Salarié examinant son bulletin de paie et son arrêt maladie pour le maintien de salaire
Le maintien de salaire complète les indemnités journalières pendant un arrêt de travail.

Qu’est-ce que la garantie maintien de salaire ?

Le maintien de salaire désigne le versement, par l’employeur, de tout ou partie de la rémunération d’un salarié en arrêt de travail. Il complète les indemnités journalières versées par la Sécurité sociale, afin de limiter la perte de revenus pendant l’incapacité.

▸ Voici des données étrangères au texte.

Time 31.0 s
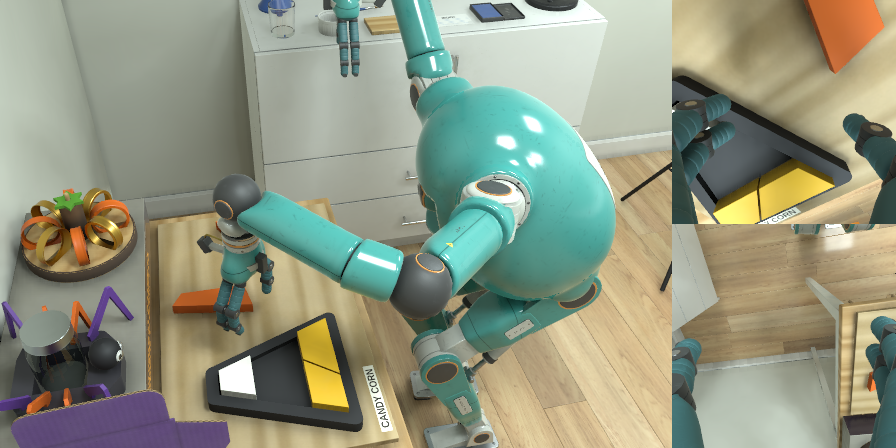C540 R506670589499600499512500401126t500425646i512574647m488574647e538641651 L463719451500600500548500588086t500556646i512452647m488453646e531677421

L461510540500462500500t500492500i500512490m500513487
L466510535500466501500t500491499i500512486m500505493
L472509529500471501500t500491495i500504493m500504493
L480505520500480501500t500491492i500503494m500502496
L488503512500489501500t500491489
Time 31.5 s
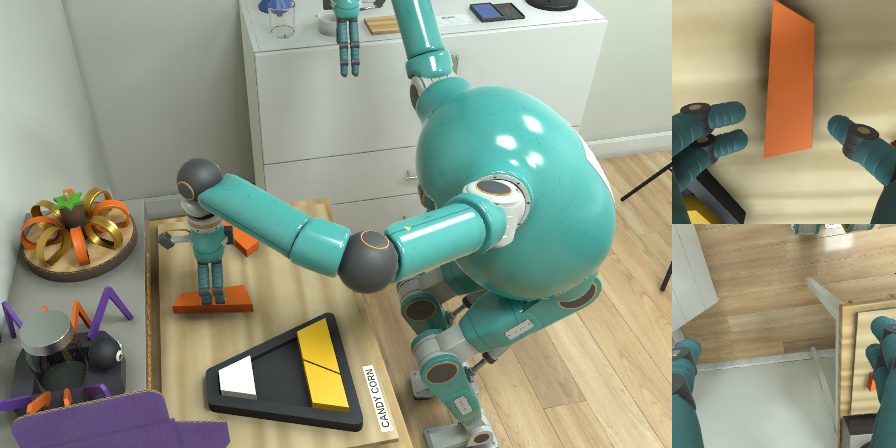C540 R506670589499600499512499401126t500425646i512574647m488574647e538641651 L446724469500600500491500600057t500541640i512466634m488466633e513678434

Cette garantie repose sur deux étages complémentaires : une obligation légale à la charge de l’employeur, encadrée par la loi, et une protection facultative assurée par un contrat de prévoyance, collectif ou individuel. Comprendre l’articulation entre ces deux niveaux est essentiel pour savoir exactement ce que vous toucherez en cas de coup dur.

Maintien de salaire légal et prévoyance : quelle différence ?

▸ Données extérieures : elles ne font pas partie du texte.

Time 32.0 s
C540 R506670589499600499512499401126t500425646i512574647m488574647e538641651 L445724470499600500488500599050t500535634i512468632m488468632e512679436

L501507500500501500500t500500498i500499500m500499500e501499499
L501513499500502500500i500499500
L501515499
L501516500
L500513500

On confond souvent le maintien de salaire légal et la prévoyance. Pourtant, ce sont deux dispositifs distincts qui se complètent :

  • Le maintien de salaire légal : une obligation imposée à l’employeur par la loi, d’une durée limitée (généralement quelques semaines à quelques mois selon l’ancienneté).
  • La prévoyance : un contrat d’assurance qui verse des indemnités complémentaires, souvent au-delà de la période légale et pour des arrêts longs. Pour bien cerner son rôle, consultez notre dossier sur l’assurance prévoyance, pourquoi et pour qui la souscrire.

En clair : le maintien légal vous protège au début de l’arrêt, la prévoyance prend ensuite le relais pour éviter le décrochage financier sur la durée.

La loi de mensualisation : le cadre légal du maintien de salaire

L’obligation de maintien de salaire trouve son origine dans la loi de mensualisation du 19 janvier 1978, qui a rendu obligatoire l’article 7 de l’accord national interprofessionnel du 10 décembre 1977. Ce texte impose à l’employeur de verser un complément de rémunération au salarié en arrêt, sous certaines conditions.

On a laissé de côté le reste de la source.